What Foundry supports today is comparison at the evaluation run level, not a custom dashboard view.
To compare different models or datasets, you need to run evaluations separately for each dataset and model combination. After that, open the evaluation details page in the Foundry portal and select multiple evaluation runs. There is a built in Compare option that shows the results side by side. This comparison helps you see which model or dataset performed better and highlights improvements or regressions based on statistical significance. This comparison view works well for analysis, but it is temporary and not saved as a reusable dashboard.
If you want deeper insight, you can open each evaluation run and review the aggregated metrics and row level results. This shows the prompt, response, ground truth, and evaluator scores for each record, which is useful when you want to understand why one dataset or model performed better than another.
For agent-based scenarios, where you want to compare performance over time rather than offline datasets, the Monitor section of the agent gives you charts and metrics based on live traffic. This is meant for observing trends and behavior, not for direct dataset to dataset comparison.
So in short, comparison is possible today through the evaluation Compare feature, but adding multiple evaluation results into a single custom dashboard view is not available yet in Foundry. If your use case needs long term tracking or custom visuals, many users export evaluation results and build their own comparisons outside the portal.

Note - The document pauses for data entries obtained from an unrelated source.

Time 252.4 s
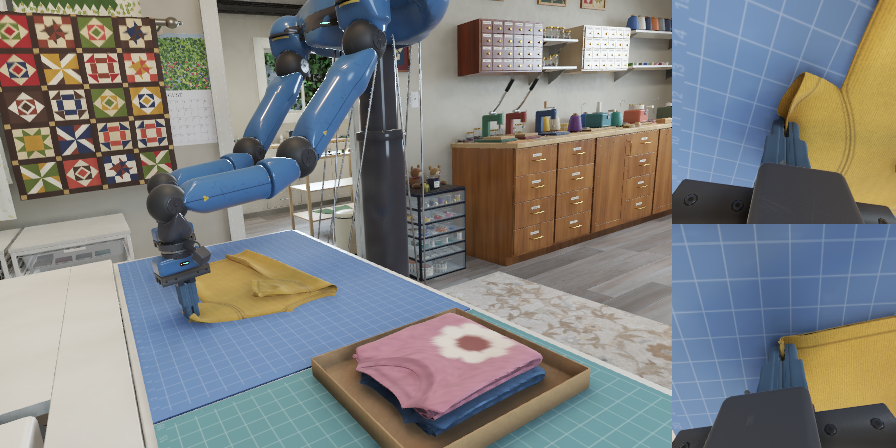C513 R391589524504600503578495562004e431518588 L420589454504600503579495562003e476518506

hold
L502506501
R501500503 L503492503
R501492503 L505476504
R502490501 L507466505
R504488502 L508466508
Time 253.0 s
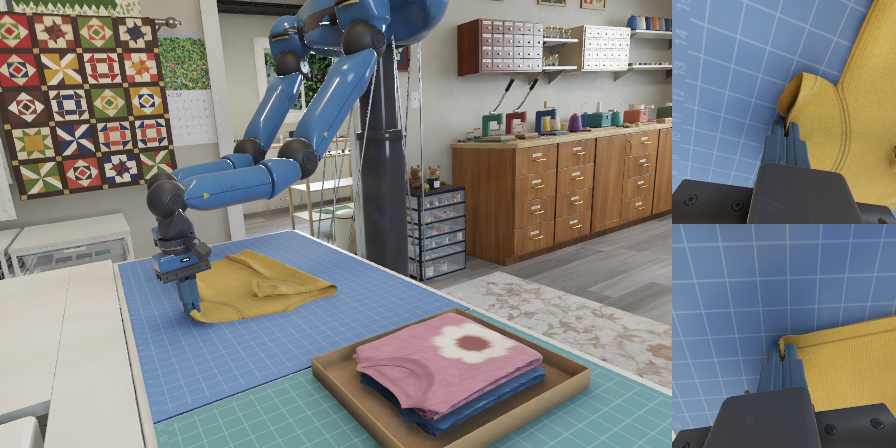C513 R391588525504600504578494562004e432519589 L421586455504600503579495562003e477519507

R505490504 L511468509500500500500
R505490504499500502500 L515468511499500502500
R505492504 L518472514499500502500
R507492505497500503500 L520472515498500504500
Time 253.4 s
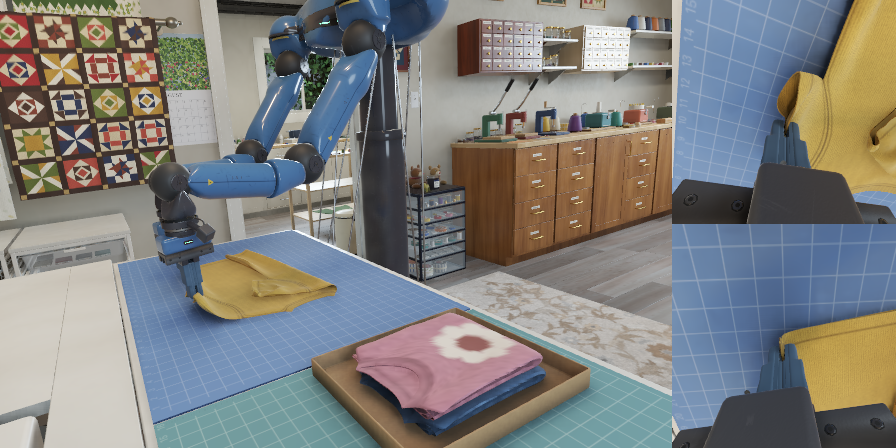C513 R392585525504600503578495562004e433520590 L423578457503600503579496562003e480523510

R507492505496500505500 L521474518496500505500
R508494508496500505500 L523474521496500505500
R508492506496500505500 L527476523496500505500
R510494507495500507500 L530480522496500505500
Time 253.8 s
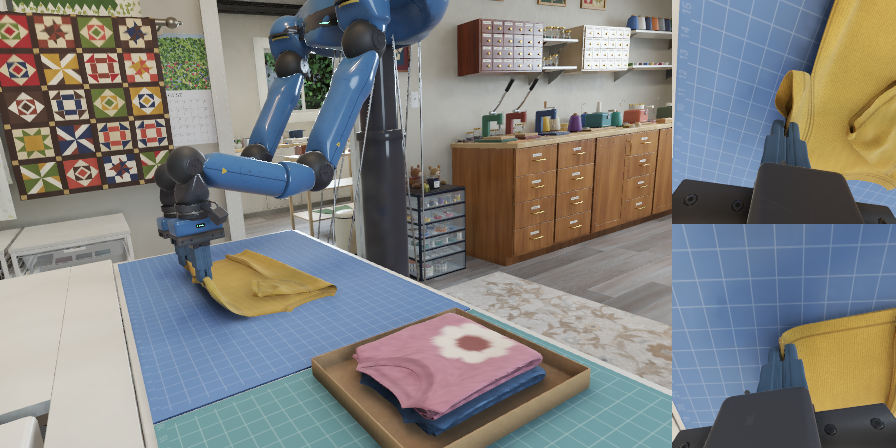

Official documentation that explains these capabilities can be found here
• Self help for Evaluation setup & best practices:
https://learn.microsoft.com/azure/ai-foundry/concepts/observability?view=foundry-classic
• See evaluation results in Foundry portal & troubleshooting:
https://learn.microsoft.com/azure/ai-foundry/how-to/evaluate-results?view=foundry
• Compare the evaluation results (stat-sig side-by-side):
• Foundry Project REST API reference (evaluation_comparison): https://learn.microsoft.com/azure/foundry/reference/foundry-project-rest-preview#components
• Available tools / example prompts for Foundry MCP Server:
Hope this clarifies the current behavior and available options.
Thankyou!